Quello che la sinistra fa con Trump è parte di un copione che conosciamo

E se questa era la sinistra italiana, già si delineava sullo sfondo una più sofisticata sinistra internazionale che, negli anni, avrebbe costruito sapientemente immagini grottesche su tutti coloro che le si opposero.
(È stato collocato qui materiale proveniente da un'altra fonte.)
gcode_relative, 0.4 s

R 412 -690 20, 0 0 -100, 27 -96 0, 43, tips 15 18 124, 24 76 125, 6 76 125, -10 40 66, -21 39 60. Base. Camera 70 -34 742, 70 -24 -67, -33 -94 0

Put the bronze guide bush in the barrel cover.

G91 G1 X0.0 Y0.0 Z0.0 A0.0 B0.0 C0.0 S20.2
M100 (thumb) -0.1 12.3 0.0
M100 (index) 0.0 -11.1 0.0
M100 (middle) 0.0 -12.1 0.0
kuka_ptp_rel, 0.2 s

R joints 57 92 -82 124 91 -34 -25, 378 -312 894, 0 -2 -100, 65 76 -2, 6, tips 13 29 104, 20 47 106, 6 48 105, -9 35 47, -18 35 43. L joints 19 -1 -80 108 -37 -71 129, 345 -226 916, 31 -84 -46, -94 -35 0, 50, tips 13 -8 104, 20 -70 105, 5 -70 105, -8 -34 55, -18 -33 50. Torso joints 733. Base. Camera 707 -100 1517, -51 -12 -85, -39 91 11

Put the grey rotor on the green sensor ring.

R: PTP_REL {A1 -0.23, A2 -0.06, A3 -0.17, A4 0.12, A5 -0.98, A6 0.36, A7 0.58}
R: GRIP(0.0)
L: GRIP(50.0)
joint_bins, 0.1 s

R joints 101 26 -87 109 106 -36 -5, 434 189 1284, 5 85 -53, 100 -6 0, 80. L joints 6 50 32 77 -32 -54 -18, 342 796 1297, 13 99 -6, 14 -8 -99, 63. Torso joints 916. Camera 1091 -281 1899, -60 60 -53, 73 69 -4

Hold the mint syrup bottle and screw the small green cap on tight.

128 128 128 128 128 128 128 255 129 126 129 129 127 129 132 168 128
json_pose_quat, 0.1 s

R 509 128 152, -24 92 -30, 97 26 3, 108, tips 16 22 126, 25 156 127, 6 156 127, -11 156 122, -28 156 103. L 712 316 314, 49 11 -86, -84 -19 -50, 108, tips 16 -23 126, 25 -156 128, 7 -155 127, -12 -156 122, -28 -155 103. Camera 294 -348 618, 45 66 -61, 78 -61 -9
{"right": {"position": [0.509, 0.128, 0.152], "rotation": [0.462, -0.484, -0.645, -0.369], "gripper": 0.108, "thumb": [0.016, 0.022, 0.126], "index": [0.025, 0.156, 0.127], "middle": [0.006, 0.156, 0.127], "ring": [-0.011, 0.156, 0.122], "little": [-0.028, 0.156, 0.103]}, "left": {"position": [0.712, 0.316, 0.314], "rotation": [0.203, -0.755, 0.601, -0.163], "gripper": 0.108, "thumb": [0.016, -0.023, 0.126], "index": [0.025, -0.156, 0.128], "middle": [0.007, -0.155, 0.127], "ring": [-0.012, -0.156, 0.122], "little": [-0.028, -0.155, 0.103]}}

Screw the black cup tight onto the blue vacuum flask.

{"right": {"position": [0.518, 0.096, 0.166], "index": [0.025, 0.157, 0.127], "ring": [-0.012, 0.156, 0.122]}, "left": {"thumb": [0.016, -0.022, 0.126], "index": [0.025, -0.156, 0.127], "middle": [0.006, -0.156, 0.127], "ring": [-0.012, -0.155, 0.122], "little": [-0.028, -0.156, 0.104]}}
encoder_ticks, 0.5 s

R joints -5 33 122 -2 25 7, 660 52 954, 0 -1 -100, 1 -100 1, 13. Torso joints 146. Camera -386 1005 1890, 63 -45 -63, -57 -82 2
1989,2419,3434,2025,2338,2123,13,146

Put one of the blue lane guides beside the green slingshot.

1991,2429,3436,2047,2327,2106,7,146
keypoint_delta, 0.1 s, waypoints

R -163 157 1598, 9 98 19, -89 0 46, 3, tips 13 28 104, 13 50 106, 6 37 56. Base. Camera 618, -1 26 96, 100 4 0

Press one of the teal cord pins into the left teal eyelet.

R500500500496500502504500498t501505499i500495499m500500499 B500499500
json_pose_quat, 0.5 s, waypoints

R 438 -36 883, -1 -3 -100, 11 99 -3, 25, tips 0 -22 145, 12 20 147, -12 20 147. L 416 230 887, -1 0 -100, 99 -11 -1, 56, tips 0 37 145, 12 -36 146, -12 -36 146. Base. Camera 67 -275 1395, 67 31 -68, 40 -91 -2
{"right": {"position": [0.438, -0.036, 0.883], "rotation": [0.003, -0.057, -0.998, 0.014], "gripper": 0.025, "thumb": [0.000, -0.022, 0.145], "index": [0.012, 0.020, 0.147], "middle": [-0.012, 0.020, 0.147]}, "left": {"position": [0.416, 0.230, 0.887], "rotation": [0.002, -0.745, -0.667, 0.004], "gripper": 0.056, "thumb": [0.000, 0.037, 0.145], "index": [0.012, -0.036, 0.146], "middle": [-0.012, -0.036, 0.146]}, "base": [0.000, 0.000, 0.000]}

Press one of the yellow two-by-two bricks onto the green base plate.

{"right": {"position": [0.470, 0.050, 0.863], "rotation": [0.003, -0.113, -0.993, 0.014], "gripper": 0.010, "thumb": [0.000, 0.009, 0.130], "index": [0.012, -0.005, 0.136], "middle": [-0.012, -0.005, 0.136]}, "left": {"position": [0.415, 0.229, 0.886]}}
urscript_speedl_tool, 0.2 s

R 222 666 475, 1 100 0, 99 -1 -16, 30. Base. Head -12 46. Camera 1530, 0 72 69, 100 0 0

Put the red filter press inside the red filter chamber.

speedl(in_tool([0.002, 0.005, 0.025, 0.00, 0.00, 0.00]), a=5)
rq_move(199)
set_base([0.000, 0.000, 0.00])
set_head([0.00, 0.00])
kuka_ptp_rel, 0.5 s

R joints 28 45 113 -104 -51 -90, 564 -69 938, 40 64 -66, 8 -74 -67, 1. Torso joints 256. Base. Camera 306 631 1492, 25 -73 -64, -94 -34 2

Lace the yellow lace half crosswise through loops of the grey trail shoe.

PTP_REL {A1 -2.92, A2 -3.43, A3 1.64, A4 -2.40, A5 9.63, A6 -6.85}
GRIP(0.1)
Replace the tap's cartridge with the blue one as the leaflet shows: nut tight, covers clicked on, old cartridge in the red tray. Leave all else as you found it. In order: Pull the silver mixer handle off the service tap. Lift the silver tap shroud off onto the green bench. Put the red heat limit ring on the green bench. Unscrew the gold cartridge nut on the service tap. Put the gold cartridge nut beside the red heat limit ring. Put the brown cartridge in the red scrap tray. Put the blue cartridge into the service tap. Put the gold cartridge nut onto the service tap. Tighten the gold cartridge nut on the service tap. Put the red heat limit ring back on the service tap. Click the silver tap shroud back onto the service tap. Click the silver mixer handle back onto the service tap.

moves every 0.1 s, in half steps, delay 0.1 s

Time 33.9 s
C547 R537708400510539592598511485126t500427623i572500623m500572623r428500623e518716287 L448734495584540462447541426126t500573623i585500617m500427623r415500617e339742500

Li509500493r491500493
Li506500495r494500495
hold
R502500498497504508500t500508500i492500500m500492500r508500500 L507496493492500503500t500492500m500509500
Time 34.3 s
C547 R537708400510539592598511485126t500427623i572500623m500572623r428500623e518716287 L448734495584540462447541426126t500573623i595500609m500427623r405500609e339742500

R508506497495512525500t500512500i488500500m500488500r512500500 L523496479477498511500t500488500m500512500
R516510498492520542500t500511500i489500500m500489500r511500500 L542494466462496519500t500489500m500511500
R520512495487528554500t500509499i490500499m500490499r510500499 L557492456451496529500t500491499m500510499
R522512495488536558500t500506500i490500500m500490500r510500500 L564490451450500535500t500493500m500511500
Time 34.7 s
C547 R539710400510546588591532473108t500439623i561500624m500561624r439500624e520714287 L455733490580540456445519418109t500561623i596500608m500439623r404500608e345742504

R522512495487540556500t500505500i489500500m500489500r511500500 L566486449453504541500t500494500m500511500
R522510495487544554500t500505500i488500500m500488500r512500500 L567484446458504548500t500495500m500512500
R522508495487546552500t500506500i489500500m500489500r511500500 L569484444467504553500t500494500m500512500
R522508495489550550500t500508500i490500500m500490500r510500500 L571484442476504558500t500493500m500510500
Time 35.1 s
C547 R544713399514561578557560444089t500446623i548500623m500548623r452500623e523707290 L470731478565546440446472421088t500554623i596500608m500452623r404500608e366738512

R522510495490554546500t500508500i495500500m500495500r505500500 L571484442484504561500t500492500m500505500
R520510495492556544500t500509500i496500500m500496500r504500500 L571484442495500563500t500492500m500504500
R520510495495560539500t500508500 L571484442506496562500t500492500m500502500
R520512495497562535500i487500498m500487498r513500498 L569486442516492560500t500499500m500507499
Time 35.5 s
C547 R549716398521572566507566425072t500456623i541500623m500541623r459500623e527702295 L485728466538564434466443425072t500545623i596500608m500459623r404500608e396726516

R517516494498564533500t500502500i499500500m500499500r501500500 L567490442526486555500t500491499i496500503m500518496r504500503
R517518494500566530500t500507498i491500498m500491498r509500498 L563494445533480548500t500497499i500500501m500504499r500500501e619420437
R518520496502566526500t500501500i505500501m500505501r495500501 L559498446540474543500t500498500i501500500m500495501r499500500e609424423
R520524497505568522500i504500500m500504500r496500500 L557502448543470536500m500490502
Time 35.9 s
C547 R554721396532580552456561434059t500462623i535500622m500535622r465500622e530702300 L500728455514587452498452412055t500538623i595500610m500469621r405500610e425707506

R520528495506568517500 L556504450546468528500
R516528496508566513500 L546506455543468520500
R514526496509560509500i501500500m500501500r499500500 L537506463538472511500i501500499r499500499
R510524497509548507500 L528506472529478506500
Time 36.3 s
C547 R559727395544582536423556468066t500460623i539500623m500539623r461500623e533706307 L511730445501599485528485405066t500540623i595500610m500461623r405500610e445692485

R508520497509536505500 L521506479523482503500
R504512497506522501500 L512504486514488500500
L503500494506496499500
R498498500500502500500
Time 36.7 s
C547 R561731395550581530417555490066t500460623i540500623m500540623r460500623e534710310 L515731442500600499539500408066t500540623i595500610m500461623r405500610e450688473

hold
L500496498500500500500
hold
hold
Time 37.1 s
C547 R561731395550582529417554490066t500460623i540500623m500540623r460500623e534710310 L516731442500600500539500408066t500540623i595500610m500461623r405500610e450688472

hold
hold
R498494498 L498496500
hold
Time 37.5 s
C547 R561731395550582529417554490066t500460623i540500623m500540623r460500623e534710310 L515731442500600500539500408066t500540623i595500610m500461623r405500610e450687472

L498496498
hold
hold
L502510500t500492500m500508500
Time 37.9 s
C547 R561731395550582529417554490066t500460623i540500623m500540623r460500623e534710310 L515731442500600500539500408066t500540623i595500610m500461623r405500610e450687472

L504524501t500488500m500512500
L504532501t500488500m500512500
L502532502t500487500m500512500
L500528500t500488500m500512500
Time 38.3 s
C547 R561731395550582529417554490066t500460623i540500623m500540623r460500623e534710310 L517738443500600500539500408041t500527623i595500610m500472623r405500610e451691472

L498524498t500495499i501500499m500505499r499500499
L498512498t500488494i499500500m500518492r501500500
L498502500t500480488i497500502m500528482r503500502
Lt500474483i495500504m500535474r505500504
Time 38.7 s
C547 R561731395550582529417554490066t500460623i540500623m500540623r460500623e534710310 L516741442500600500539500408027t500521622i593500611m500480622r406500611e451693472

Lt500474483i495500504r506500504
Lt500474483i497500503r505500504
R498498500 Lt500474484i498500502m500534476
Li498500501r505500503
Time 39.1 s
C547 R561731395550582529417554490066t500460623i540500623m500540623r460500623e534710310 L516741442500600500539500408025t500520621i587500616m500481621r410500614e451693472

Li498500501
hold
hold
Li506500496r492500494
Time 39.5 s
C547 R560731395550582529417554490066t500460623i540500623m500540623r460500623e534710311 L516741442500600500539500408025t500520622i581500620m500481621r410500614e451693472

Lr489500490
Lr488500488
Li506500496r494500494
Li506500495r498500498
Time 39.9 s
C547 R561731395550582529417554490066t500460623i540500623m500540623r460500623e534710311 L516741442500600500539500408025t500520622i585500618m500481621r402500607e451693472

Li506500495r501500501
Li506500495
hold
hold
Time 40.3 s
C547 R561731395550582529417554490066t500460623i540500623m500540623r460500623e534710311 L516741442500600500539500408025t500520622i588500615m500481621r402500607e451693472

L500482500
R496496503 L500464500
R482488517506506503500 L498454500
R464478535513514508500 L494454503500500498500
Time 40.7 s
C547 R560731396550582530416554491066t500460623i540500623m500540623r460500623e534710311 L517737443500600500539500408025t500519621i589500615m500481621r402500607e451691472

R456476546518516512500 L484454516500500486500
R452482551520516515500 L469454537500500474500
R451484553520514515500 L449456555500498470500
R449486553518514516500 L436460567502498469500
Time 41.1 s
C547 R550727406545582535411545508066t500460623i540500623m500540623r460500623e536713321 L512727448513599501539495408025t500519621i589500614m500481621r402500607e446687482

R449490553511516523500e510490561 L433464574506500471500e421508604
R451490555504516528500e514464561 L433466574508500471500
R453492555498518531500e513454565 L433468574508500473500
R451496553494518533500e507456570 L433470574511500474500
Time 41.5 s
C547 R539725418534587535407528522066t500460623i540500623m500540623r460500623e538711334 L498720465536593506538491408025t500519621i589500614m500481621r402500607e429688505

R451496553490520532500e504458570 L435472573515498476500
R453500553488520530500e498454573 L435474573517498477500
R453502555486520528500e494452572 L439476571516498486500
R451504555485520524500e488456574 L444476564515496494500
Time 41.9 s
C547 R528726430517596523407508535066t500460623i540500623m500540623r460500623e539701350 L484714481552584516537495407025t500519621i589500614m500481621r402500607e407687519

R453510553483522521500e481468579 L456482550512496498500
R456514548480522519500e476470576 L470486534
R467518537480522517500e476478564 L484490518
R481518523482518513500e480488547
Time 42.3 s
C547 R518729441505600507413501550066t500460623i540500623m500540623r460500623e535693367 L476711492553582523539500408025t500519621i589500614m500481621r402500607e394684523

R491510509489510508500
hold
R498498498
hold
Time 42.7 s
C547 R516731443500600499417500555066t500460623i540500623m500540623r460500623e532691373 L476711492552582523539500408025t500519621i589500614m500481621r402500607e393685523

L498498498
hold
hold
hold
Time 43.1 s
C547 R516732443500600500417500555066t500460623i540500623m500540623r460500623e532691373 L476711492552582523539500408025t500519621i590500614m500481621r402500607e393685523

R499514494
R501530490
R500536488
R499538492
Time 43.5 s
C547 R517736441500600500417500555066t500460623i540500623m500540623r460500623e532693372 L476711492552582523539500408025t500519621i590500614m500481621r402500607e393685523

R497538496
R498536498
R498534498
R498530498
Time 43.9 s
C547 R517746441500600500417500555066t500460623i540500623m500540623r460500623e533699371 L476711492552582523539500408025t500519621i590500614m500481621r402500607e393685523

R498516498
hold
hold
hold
Via via nel tempo, De Gaulle fu presentato come un generale golpista che distruggeva la democrazia francese, Kennedy come un pericolosissimo guerrafondaio in preda a crisi cicliche di umore,  Margareth Thatcher come una gretta bottegaia autoritaria , Ronald Reagan come un incolto e inaffidabile attore fallito (era laureato in economia e diritto e governatore della California) . Insomma il circuito mondiale della diffamazione si metteva in moto automaticamente, ogni volta che un leader di destra o semplicemente deciso o anche soltanto liberista, si affacciava alla ribalta.  E il bello è che i loro giudizi, non appena questi personaggi finivano il loro ciclo attivo di contrapposizione, cambiavano, diventavano persone positive e lungimiranti, anzi venivano artatamente contrapposte ai loro naturali successori (Berlusconi e Chirac come De Gasperi o la Tatcher?, ma non scherziamo via, parlottavano supponenti e vacui i radical chic).  E oggi gli stupidi cattivi sono Boris Johnson, Marine le Pen e, appunto, Donald Trump.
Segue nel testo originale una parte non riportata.